Матросы в шлюпке вопросительно посмотрели на своего капитана. Но в этой ситуации, увы, устав был на стороне Гухаггора Гломмы. Если в конфликте перед Скрипучим мостом де Фридо-Бранш мог ссылаться на закон, сколь ни мало это значило для ордена, то насильственное задержание эмиссара было равносильно добровольному упокоению. Гломма это прекрасно понимал, потому и вел себя подчеркнуто вызывающе. Провоцировал, ловил на эмоцию. Готовил реванш.
— Пропустите обрата эмиссара, — сжав зубы, приказал де Фридо-Бранш.
— Это невыносимо! Ты везешь с собой свой приговор, — прошептал бледный старпом.
— Дорогой Винц! Будет чудо, если ты ошибаешься.
* * *
Увы, старпом не ошибался.
Де Фридо-Бранша арестовали сразу после доклада, прямо в коридорчике перед адмиральским салоном. Сквозь тонкую переборку командующий флотом Открытого моря прекрасно все слышал, но не счел возможным принять участие в судьбе одного из своих капитанов. Мудрые адъютанты упросили Василиу сберечь себя для империи, базилевса и флота в столь грозный час.
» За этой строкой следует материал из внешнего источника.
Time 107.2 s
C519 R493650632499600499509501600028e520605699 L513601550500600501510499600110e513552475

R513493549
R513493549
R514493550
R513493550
Вместо адмирала некоторое участие в судьбе капитана принял обрат эмиссар Гухаггор Гломма. Он явился в карцер линкора «Упокоитель», принес мешочек сухарей и спросил:
— Ну, что скажешь, Унзиболан?
— Ничего утешительного, — усмехнулся де Фридо-Бранш. — Полагаю, имперский флот потерпит поражение всего от трех померанских линкоров.
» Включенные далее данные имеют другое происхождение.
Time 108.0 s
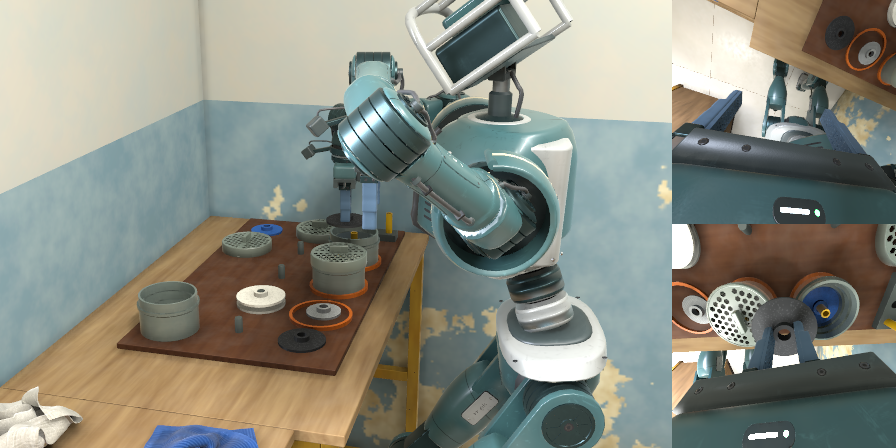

— Да ты спятил! Уж не потому ли, что благодаря моим стараниям наш флот лишился услуг некоего капитана третьего ранга?
— Нет. Благодаря неусыпным стараниям всего ордена Сострадариев. Скромнее надо быть, обрат бубудуск. Мы с тобой — всего лишь частный случай.
И Гломма вдруг понял, что это правда.
— Типун тебе на язык, окайник!
— О, это неизбежно. Спасибо за сухари, Гухаггор. Но уж очень они жесткие.